The program was spearheaded by Julie Menin, a Jewish city councilwoman from Manhattan and a member of the council’s Jewish Caucus. Menin’s mother and grandmother survived the Holocaust in Hungary. She suggested the idea for the field trips following the Oct. 7 Hamas terrorist attacks on Israel, after realizing the urgent need to educate younger generations about the Holocaust and antisemitism.

New York City Public Schools Chancellor David C. Banks said there have been 281 incidents of religious bias in city schools since the Oct. 7 attacks and 42 percent of them have involved antisemitism.

“We must take decisive action as we witness the alarming surge in antisemitic incidents in our city and across our country,” Menin said. “We needed a proactive approach to combat this hatred at its roots. This initiative, born out of personal conviction and a deep sense of responsibility, aims to ensure that every young mind comprehends the history of the Holocaust and the dangers of antisemitism. My hope is that through education and reflection, we can inoculate future generations against the horrors of the past.”

The new program is part of a $2.5 million Holocaust education initiative that has received $1 million in funding from the Gray Foundation, which is co-founded by Jon Gray, the president of the investment firm Blackstone. The Gray Foundation has supported the Museum of Jewish Heritage since 2016.

The Museum of Jewish Heritage previously created an “educator antisemitism resource,” to help teachers address questions about antisemitism, and is working with the New York City Department of Education to develop a new Holocaust teaching guide for teachers that will be released in the fall. The 2024-25 New York state budget allocated $500,000 for the review and update of Holocaust curricula in schools.

“As we witness a troubling resurgence of Holocaust denial and antisemitism around the world, it has never been more critical to ensure that younger generations are equipped with the knowledge and understanding of the Holocaust,” said Jack Kliger, president and CEO of the Museum of Jewish Heritage. “By educating our youth about the horrors of the past, we strive to instill in them a sense of empathy, tolerance, and the resolve to prevent such atrocities from ever happening again.”

Bruce Ratner, chairman of the board of trustees at the Museum of Jewish Heritage, said that by giving eighth graders in New York City more access to Holocaust education “we are taking a proactive stance against ignorance and prejudice.”

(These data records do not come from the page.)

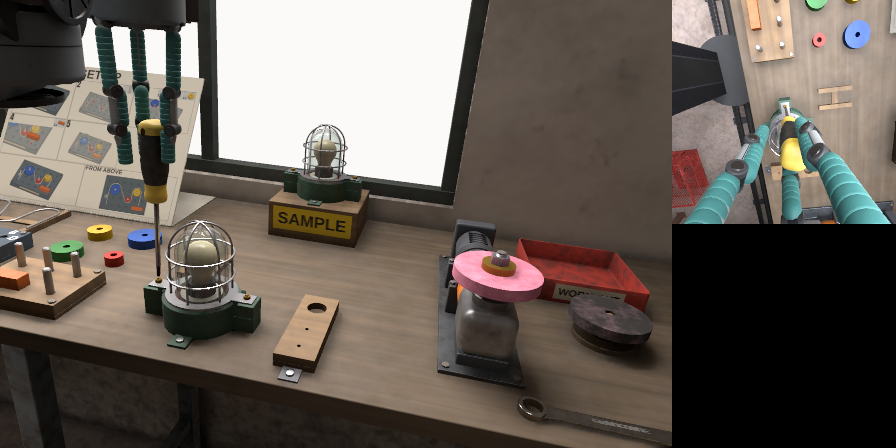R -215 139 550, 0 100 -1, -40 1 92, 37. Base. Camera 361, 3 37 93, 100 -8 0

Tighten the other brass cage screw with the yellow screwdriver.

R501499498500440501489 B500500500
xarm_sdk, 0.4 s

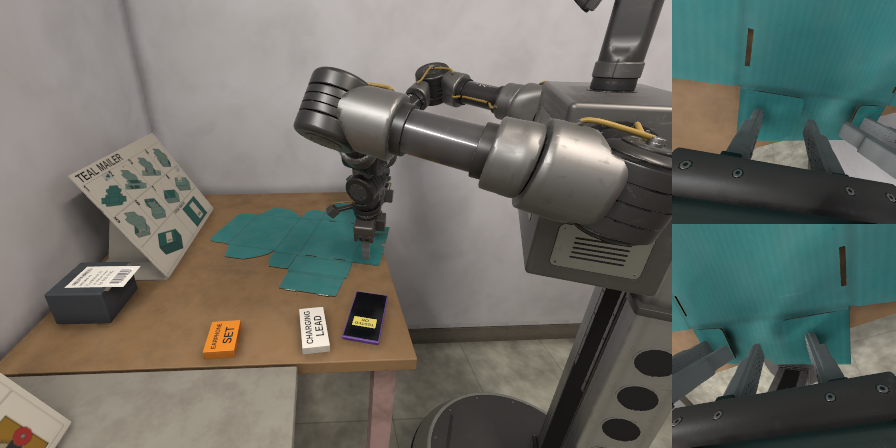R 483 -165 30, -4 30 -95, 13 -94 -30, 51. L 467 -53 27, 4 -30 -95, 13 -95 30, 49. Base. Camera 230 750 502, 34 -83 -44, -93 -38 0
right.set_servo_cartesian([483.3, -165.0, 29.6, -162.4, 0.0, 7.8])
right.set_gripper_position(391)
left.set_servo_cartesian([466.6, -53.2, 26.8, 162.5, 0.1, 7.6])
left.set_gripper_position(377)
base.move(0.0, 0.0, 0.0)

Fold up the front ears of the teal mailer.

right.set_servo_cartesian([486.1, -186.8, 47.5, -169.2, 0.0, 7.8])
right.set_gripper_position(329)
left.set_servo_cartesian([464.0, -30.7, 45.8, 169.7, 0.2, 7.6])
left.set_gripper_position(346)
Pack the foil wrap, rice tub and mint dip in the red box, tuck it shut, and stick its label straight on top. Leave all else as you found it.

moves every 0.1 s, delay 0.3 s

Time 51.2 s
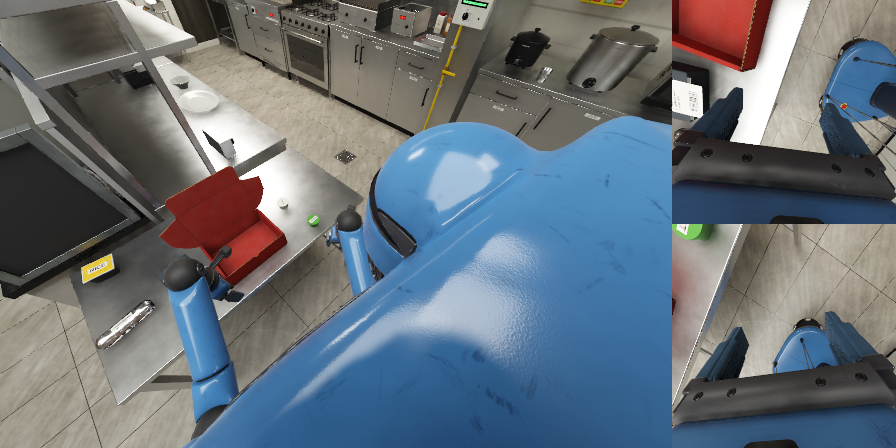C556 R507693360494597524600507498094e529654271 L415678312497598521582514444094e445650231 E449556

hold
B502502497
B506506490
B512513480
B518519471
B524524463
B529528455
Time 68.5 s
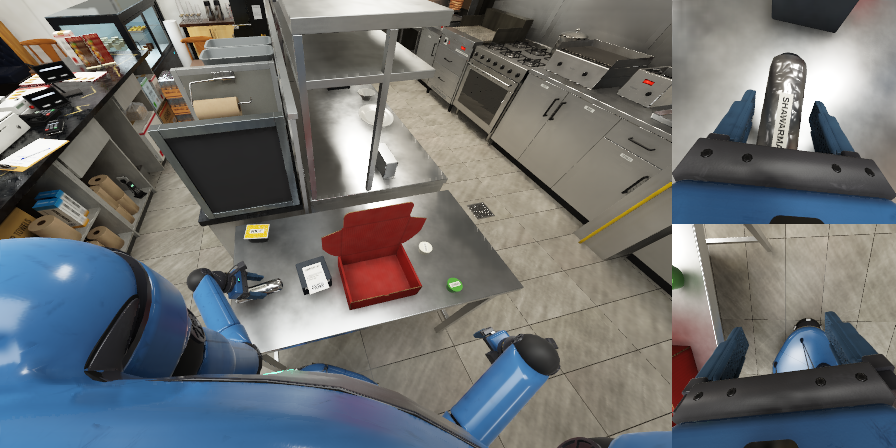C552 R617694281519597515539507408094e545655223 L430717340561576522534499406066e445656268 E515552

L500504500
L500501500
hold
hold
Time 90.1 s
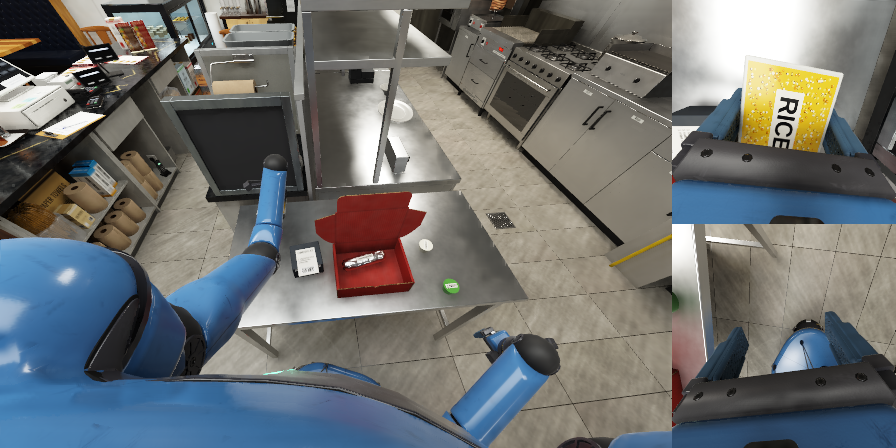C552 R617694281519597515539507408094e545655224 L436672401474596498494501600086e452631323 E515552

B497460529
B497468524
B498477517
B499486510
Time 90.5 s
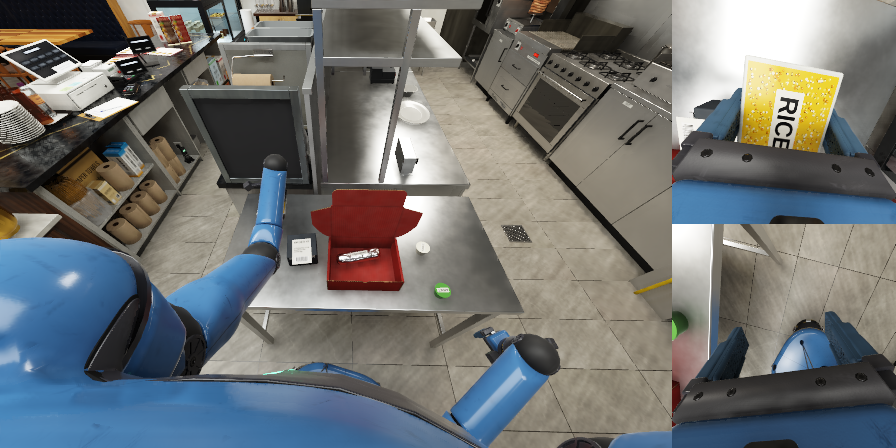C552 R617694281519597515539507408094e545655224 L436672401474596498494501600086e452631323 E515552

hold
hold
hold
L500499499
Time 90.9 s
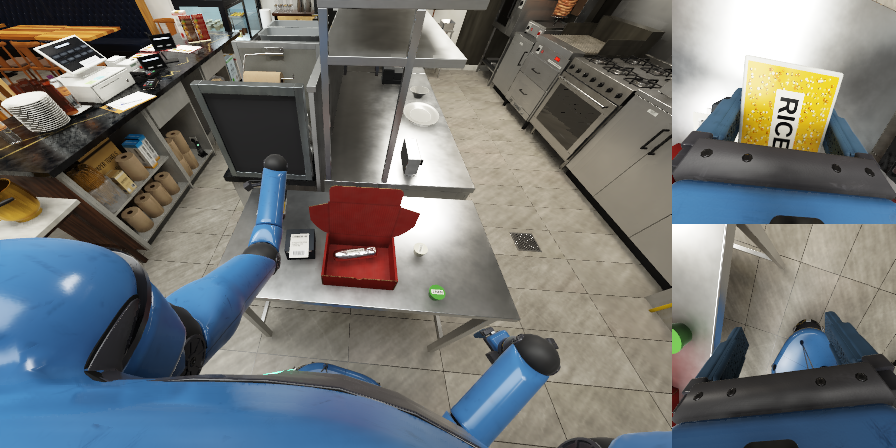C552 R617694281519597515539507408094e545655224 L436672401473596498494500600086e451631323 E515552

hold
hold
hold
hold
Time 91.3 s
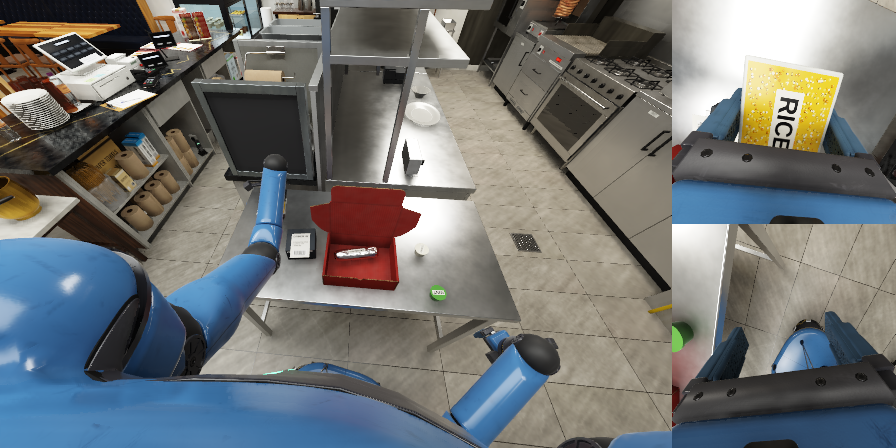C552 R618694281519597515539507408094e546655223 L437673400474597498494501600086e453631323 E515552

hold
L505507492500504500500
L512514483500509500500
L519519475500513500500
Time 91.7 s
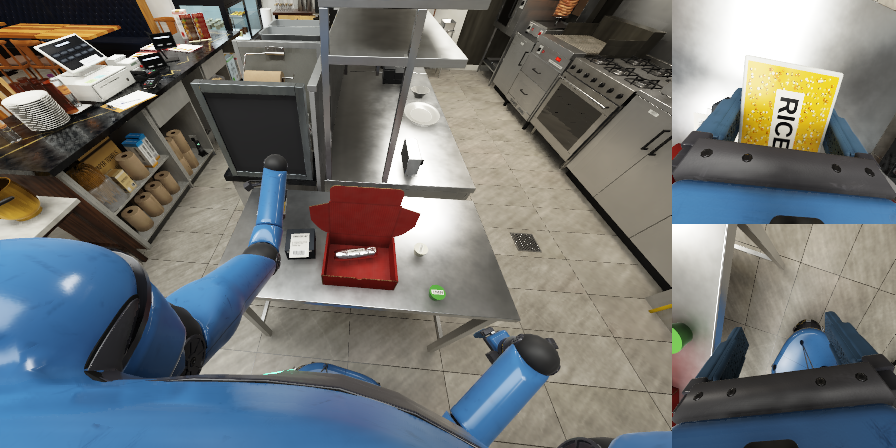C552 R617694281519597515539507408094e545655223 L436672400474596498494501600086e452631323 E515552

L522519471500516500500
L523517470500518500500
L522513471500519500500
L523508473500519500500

“We believe that by understanding the consequences of hate, our youth can help build a future rooted in compassion, respect, and the steadfast commitment to never let history repeat itself,” he added.

The Museum of Jewish Heritage opened in October 2023 its first exhibition designed for visitors aged 9 and up titled “Courage to Act: Rescue in Denmark,” which highlights how Denmark’s ordinary citizens united to save nearly 95 percent of the country’s Jewish population during the Holocaust.